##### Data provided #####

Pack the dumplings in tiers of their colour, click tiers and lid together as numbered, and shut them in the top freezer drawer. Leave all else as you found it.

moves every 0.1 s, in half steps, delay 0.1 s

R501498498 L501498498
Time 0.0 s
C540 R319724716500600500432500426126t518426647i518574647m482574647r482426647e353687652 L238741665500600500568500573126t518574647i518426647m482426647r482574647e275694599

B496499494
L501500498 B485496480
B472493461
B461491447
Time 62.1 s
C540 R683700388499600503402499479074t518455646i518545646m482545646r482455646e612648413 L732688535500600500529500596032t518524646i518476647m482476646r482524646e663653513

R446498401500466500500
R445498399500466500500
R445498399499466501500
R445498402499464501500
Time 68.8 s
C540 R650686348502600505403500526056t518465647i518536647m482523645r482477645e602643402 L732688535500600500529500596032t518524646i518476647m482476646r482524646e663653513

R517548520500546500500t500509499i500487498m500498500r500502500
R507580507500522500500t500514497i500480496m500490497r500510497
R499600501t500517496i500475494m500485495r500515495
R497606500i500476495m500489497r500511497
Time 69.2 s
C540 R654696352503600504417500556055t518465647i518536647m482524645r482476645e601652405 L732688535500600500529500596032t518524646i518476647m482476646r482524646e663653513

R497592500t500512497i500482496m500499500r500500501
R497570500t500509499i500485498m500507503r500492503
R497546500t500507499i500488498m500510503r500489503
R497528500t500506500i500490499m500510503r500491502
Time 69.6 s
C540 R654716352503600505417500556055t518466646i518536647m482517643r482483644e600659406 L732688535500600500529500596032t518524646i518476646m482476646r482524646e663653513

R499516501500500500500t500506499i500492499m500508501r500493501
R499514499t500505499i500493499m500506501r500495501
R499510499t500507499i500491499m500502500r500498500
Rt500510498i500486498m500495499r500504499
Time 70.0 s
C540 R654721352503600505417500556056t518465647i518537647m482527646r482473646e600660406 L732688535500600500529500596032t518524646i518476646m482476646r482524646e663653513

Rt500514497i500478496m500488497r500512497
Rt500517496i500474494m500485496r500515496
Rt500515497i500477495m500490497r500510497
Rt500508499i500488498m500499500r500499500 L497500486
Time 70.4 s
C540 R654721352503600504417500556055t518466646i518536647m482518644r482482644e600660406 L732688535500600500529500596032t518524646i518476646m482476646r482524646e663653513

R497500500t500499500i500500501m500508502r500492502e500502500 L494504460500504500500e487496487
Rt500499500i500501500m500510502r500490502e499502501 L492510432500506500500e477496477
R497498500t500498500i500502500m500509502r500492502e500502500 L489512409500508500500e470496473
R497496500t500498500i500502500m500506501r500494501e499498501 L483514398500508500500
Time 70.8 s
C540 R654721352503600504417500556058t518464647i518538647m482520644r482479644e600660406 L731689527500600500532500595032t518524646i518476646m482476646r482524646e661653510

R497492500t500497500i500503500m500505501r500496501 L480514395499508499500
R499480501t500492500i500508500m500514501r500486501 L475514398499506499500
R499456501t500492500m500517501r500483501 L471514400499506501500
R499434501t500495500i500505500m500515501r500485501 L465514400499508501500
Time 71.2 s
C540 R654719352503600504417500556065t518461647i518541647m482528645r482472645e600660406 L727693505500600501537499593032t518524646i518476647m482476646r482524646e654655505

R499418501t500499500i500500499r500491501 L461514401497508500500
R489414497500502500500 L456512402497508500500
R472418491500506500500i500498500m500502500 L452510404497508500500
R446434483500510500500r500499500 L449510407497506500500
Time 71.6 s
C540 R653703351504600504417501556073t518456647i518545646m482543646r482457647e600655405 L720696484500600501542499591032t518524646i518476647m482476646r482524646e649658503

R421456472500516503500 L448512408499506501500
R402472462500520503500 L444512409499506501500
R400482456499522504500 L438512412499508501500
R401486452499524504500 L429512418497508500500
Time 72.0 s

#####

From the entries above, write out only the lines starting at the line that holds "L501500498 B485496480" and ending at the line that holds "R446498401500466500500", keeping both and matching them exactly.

L501500498 B485496480
B472493461
B461491447
Time 62.1 s
C540 R683700388499600503402499479074t518455646i518545646m482545646r482455646e612648413 L732688535500600500529500596032t518524646i518476647m482476646r482524646e663653513

R446498401500466500500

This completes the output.